Let poinsettias, bulbs, etc. Go dormant and store them indoors if they are tender, outdoors if hardy, until time to start them into growth for the next season.
Winter doesn’t usually hit hard until January in the Willamette Valley and along the coast, and there is very little natural snow mulch to rely on. Mulch with peat, sawdust, straw, etc. – and lay in a supply of boughs or plastic covers for quick emergency protection. Hotbed cables laid along the ground surface and covered with a mulch have proved effective many times where freezes come quickly and end suddenly.
In the vegetable garden cover beets, carrots and others still in the ground with soil or sawdust and you can keep right on using them until new growth starts.
Bulbs – Daffodils bloom by mid-January in southwestern Oregon and the bloom extends steadily over the whole Northwest until mid-June. You can plant tulips, daffodils, hyacinths, ranunculus and anemones this month if the bulbs are still available.
Indoors, force amaryllis. Start feeding them when shoots appear and continue until they are ready to go dormant. Lily-of-the-valley pips forced in shallow containers bloom in three to four weeks.

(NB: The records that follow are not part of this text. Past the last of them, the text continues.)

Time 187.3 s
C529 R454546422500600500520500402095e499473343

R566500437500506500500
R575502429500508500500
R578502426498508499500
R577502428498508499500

Quince, forsythia, viburnums, deutzia, mockorange, cherry, peach, pussy willow and various other woody branches can be cut and forced indoors now. Winter sweet, Chimonanthus praecox, which has proved reasonably hardy in western Oregon and Washington, can be pruned now if it needs pruning, and the cuttings brought indoors for forcing.
Check dahlia tubers, gladiolus, tuberous begonias. Get rid of any rotted ones and dust the rest with fungicide. Put DDT on gladiolus corms if you find insects on them.

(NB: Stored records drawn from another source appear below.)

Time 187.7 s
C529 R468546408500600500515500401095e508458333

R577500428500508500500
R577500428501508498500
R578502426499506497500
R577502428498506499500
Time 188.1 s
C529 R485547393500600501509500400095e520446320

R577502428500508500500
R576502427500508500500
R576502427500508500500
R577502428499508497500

Sow annuals outdoors that do not transplant readily, like poppies, larkspur, and baby’s breath. Sweet peas can be sown outdoors in western Oregon and Washington from now on, with a moderate mulch protection during the first few weeks.
Perennials that self-seed and need freezing for good germination can be started outdoors in flats. Sow others in flats in coldframes. In snow areas, you can broadcast fertilizer on the surface now, to start working as soon as the thaw comes. In other areas, fresh manures in vegetable gardens, flower beds and borders will leach into the ground unless it slopes, when nutrients will run off. Many manures that cannot be used this way later in the season, because they are likely to burn plants, can be applied safely now.